In one embodiment, the second distance a2 is not less than 8 μm and not greater than 50 μm. For example, the second distance a2 may be equal to any one of 8 μm, 20 μm, 30 μm, 40 μm, or 50 μm.

Referring to FIG. 2 or 6, in some embodiments, the isolation portion 211 includes a first isolation portion 2111 extending in a first direction parallel to the substrate 100, a second isolation portion 2112 extending in a second direction parallel to the substrate 100, and a third isolation portion 2113 connected to both the first isolation portion 2111 and the second isolation portion 2112, where the first direction intersects with the second direction. A maximum width of at least one third isolation portion 2113 is greater than a maximum width of the first isolation portion 2111 connected to the third isolation portion, and a maximum width of at least one third isolation portion 2113 is greater than a maximum width of the second isolation portion 2112 connected to the third isolation portion.

It can be understood that the maximum width of the third isolation portion 2113 is greater than both the maximum widths of the first isolation portion 2111 and the second isolation portion 2112 that are connected to the third isolation portion. Therefore, the first width d1 of the isolation portion 211 may be the maximum width of the third isolation portion 2113.

Depending on the specific configuration of the third isolation portion 2113, the maximum width of the third isolation portion 2113 may be the width of the third isolation portion 2113 in the first direction, the width of the third isolation portion 2113 in the second direction, or the width of the third isolation portion 2113 in another direction. For example, the third isolation portion 2113 may have the maximum width in a direction that forms a 45° angle with both the first direction and the second direction. The specific configuration depends on the actual arrangement patterns and dimensions of the first isolation portion 2111, the second isolation portion 2112, and the third isolation portion 2113, and is not limited to the examples described above.

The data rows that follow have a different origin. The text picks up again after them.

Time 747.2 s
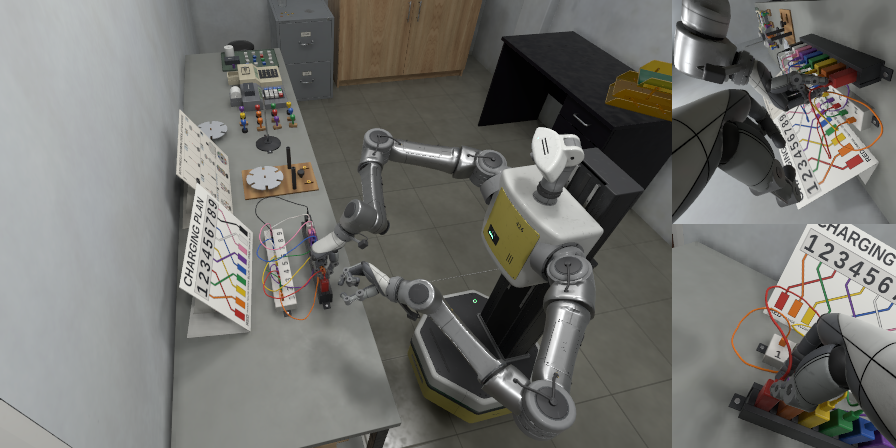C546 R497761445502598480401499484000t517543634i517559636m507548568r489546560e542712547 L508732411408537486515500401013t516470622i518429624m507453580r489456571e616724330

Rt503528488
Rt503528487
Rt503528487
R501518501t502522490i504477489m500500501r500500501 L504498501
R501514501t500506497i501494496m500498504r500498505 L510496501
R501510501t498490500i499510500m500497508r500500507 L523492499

Due to factors such as manufacturing process, the light-emitting structure 312 has curved chamfers, and the maximum width of the third isolation portion 2113 corresponding to the curved chamfers is thus greater than the maximum widths of the first isolation portion 2111 and the second isolation portion 2112.

As shown in FIG. 2, the light-emitting structures 312 are arranged in an array along the first arrangement direction Y and a second arrangement direction X. In one embodiment, the light-emitting structures 312 include a first light-emitting structure 301, a second light-emitting structure 302, and a third light-emitting structure 303 that emit different colors of light. The first light-emitting structure 301, the second light-emitting structure 302, and the third light-emitting structure 303 are sequentially arranged along the second arrangement direction X and repeatedly arranged along the first arrangement direction Y. In this embodiment, the third isolation portion 2113 has the maximum width in the direction that forms a 45° angle with both the first direction and the second direction.

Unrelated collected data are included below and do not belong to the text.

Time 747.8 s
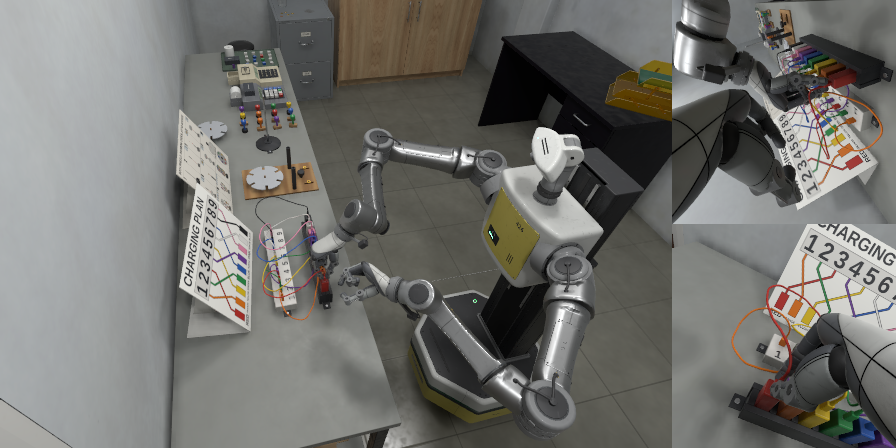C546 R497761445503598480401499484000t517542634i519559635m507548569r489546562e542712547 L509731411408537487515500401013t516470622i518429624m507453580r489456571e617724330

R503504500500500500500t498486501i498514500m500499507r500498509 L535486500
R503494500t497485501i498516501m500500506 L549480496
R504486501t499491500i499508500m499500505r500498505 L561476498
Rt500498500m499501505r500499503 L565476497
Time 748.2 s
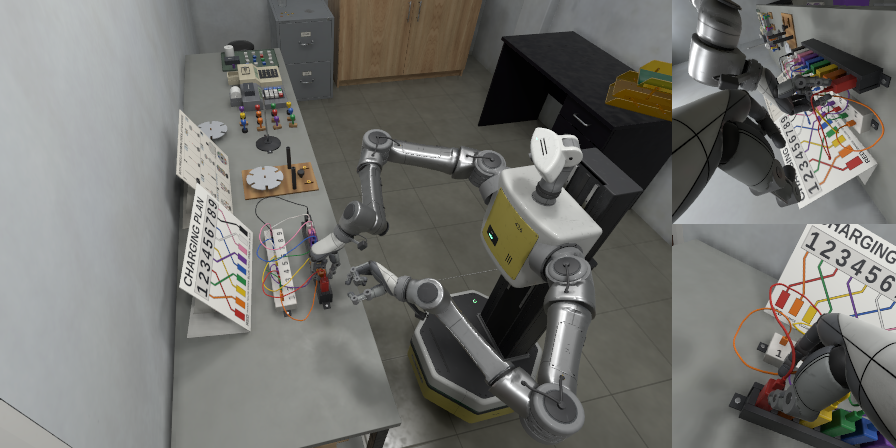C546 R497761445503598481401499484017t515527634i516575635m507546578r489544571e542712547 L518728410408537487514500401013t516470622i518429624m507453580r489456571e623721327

In some embodiments, as shown in FIG. 6, the second light-emitting structure 302 and the third light-emitting structure 303 are adjacently arranged along the first arrangement direction Y, and the second light-emitting structure 302 and the third light-emitting structure 303 are arranged adjacently to the first light-emitting structure 301 along the second arrangement direction X.

In one embodiment, the first direction and the second direction are perpendicular to each other.

In one embodiment, the first direction is parallel to the first arrangement direction Y. The second direction is parallel to the second arrangement direction X.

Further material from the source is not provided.